Он довёл меня до своего внедорожника, рядом с которым я почувствовала себя песчинкой, маленьким одиноким парашютиком одуванчика в бесконечной пустыне вселенной, каплей воды в мировом океане…
– Ну, что ты смотришь на него, как крыса на «Титаник»? – проворчал Стёпка, разбивая все построенные мною метафоры, распахнул дверцу и подтолкнул меня под попу. – Забирайся, черепашка, поедем тебя кормить и слушать.
– И жалеть ещё, – проворчала я, пристёгиваясь.
– И не ругаться, – добавила шёпотом, когда брат захлопнул дверь и, поигрывая ключами, направился к месту водителя. В том, что он будет ругаться, когда я расскажу ему о кошмарах и о том, почему я ото всех их скрывала, сомневаться не приходилось.

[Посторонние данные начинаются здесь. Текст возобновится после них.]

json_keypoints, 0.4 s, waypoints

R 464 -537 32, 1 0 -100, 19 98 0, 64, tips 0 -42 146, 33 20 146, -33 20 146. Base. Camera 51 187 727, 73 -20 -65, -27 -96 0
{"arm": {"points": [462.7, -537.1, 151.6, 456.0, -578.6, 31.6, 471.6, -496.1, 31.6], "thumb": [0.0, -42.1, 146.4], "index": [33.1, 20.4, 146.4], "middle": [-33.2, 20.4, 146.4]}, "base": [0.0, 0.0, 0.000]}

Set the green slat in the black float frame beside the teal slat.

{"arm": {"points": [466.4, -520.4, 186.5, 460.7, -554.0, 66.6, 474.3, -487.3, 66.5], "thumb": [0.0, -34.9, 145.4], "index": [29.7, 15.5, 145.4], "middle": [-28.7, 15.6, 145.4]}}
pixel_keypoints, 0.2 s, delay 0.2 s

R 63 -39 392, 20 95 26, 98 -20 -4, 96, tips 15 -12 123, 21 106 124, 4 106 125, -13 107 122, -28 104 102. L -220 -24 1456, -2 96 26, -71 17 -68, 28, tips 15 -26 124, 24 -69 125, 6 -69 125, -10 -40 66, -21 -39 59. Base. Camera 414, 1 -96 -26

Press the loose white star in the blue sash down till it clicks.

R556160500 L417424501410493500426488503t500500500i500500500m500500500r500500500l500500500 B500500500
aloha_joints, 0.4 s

Стёпка шумно устроился на своём месте, заблокировал двери, повернул какой-то рычажок на приборной панели, и машина заурчала, словно большой зверь, а затем мягко двинулась со стоянки. Я незаметно покосилась на стоявший рядом с Чапаевским бульбовозом мотоцикл и поёжилась, неосознанно вжимаясь глубже в кресло.

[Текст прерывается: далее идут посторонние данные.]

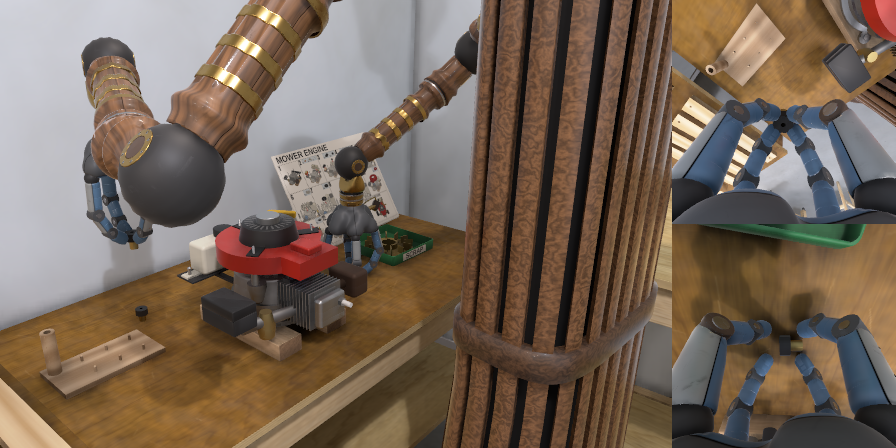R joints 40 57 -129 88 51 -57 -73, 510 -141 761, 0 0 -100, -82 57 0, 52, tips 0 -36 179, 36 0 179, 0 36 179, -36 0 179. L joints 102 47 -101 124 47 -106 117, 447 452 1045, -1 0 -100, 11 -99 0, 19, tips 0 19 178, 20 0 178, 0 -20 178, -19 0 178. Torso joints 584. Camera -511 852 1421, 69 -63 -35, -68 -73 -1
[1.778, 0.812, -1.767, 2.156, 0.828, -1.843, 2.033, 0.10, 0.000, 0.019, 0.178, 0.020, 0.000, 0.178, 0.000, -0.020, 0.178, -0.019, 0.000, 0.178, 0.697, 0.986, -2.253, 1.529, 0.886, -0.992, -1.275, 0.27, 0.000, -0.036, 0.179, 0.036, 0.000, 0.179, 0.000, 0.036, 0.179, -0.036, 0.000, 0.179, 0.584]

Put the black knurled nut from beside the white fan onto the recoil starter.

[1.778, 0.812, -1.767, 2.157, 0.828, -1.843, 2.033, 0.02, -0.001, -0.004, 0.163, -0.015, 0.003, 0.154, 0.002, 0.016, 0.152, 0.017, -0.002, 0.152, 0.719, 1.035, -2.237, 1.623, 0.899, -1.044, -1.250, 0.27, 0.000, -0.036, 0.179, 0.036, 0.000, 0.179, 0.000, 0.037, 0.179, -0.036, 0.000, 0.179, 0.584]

– Я должен о чём-то знать ещё до того, как мы доберёмся до моего дома? – спросил Стёпка, заметив мои действия, и я пожала плечами. В такие моменты брат включал Стэфана – человека, которого я совсем не знала: жёсткого, подозрительного, убийственного демона.
– Если ты намекаешь на возможный хвост, то пока, думаю, бояться нечего.
– Пока? – он приподнял светлую бровь, изогнув её вопросительным знаком, и бросил на меня короткий, но весьма внимательный взгляд.
– Ага, – покаялась я и суетливо погладила по голове собачку – мой подарок – стоявшую на приборной панели. – Наверное.
Стэфан не выключался и подозрительно следил за мной через зеркало.
– Даже так? – наконец, пробормотал он. Помолчал с пару минут, обдумывая мои слова, а потом кивнул:
– Ладно, тогда заедем купить пожрать. Дома хоть шаром покати, я там неделю не был. На работе аврал. Нового консула назначили, слышала?
«И даже видела», – тоскливо подумала я, но решила пока эту информацию попридержать.
– Так как ты ко мне так быстро приехал? – я неуклюже попыталась переключить разговор в другое русло и даже удивилась, когда мне это удалось.
– Сейчас увидишь, – довольным голосом заявил Стёпка. – Последние разработки вашего правительства. Мне голову оторвут, если узнают, что я их в личных целях использую… Хотя кто им скажет-то…
Он достал из бардачка медную штуковину, то ли окуляр безумного часовщика, то ли линзу зажиточного ювелира, пошарпанную какую-то, на тонком чёрном ремешке.
– Это что? – полюбопытствовала я, но Стёпка на меня цыкнул и немедленно нацепил этот странный монокль на правый глаз, покрутил справа от руля какую-то круглую штучку и бросил в мою сторону:
– Ничего не бойся. А лучше сразу глаза закрой.
Понятное дело, что после этой фразы я, как говаривал мой товарищ по детским играм, распахнула все четыре глаза, вцепившись рукам в собственные коленки. Наверное, кто-то посчитает меня мазохисткой. В том смысле, что нельзя любить кинематографические хорроры так, как люблю их я. До остановки сердца, до холодного пота вдоль позвоночника, до дрожи в коленках, до боязни ночью спустить ноги с кровати. Не при моих кошмарах. Нельзя, наверное, но я люблю.
Как-то лет десять назад Буся укатила на свой очередной научно-экспериментальный шабаш, оставив меня полновластной хозяйкой нашего особнячка. И я решила устроить «Ночь ужаса» – ретроспективу лучших ужастиков за последние сто лет. Без ложной скромности скажу, пикантненько получилось: пять самых страшных фильмов столетия, которые выбирались по результатам опросов, в самом центре ведьминой берлоги. Пришли все приглашённые. Никто не нашёл в себе сил отказаться.
Нас было тринадцать человек – символичненько, но увы, не моя заслуга, потому что один из зрителей приволок с собой младшую сестру – восемь литров горячего шоколада, два килограмма зефира и целый мешок «Морских камушков», нежно любимого мною изюма в разноцветной глазури. К пяти утра я осталась одна. И в тот момент, когда на экране появился ужасный японский мальчик с разодранным в немом крике ртом и чёрными провалами вместо глаз, где-то на кухне раздался чудовищный грохот.